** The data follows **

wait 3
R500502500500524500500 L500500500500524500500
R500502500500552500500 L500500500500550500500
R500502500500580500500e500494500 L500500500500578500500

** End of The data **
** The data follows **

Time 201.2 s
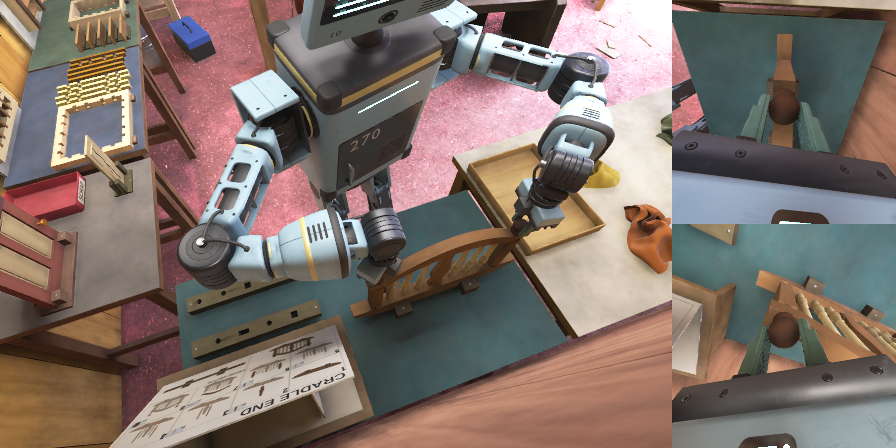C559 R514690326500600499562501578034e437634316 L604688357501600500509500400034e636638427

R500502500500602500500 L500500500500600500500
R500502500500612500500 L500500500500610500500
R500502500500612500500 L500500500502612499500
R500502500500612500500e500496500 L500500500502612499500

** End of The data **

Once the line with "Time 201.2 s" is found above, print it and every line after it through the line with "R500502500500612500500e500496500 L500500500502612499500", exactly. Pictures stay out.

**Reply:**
Time 201.2 s
C559 R514690326500600499562501578034e437634316 L604688357501600500509500400034e636638427

R500502500500602500500 L500500500500600500500
R500502500500612500500 L500500500500610500500
R500502500500612500500 L500500500502612499500
R500502500500612500500e500496500 L500500500502612499500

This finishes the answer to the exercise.